With your patch I still get the artifacts, but they are displayed a lot
shorter. I get only a flash instead of a-2 seconds.
> (there are other places in the fb layer that want similar treatment,
> iirc, maybe fb_pgprotect?).
Do you want to try a more complete review/patch or should this be punted
over to the framebuffer folks?
Cheers,
FJP
Yes, that does work. Thanks.
Contents of /proc/mtrr remain unchanged.
Hm, so I guess some other user is still using UC on the region. [Note to fb
list: the patch just made vesafb use ioremap_wc instead of ioremap).
> > (there are other places in the fb layer that want similar treatment,
> > iirc, maybe fb_pgprotect?).
>
> Do you want to try a more complete review/patch or should this be punted
> over to the framebuffer folks?
Yeah, those bits have changed since I last looked at them, hopefully the fb
guys can help.
Jesse
The patch below plugs the mprotect hole and should eliminate the
"expected mapping type" error messages. Can you check.
Thanks,
Venki
There is a hole in mprotect, which lets the user to change the page
cache type bits by-passing the kernel reserve_memtype and free_memtype
wrappers. Fix the hole by not letting mprotect change the PAT bits.
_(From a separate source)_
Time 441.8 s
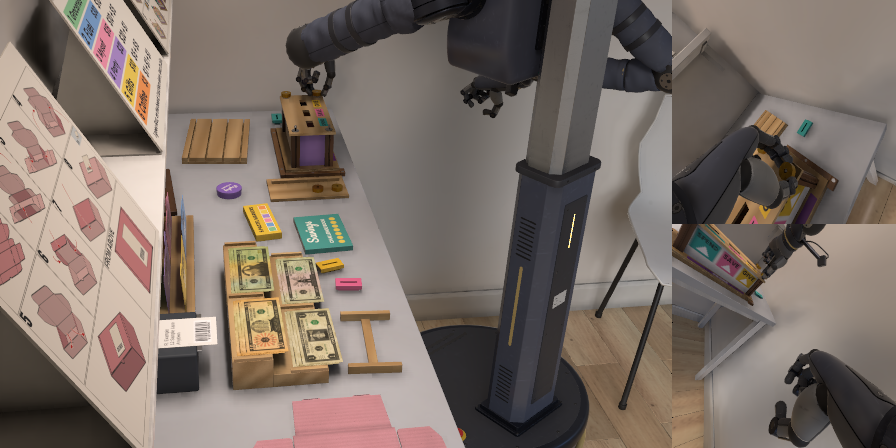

Some versions of X used the mprotect hole to change caching type from UC to WB,
so that it can then use mtrr to program WC for that region [1]. Change the
mmap of pci space through /sys or /proc interfaces from UC to UC_MINUS.
With this change, X will not need to use mprotect hole to get WC type.
[1] lkml.org/lkml/2008/4/16/369
Signed-off-by: Venkatesh Pallipadi <venkatesh...@intel.com>
Signed-off-by: Suresh Siddha <suresh....@intel.com>
---
arch/x86/pci/i386.c | 4 +---
include/asm-x86/pgtable.h | 5 ++++-
include/linux/mm.h | 1 +
mm/mmap.c | 13 +++++++++++++
mm/mprotect.c | 4 +++-
5 files changed, 22 insertions(+), 5 deletions(-)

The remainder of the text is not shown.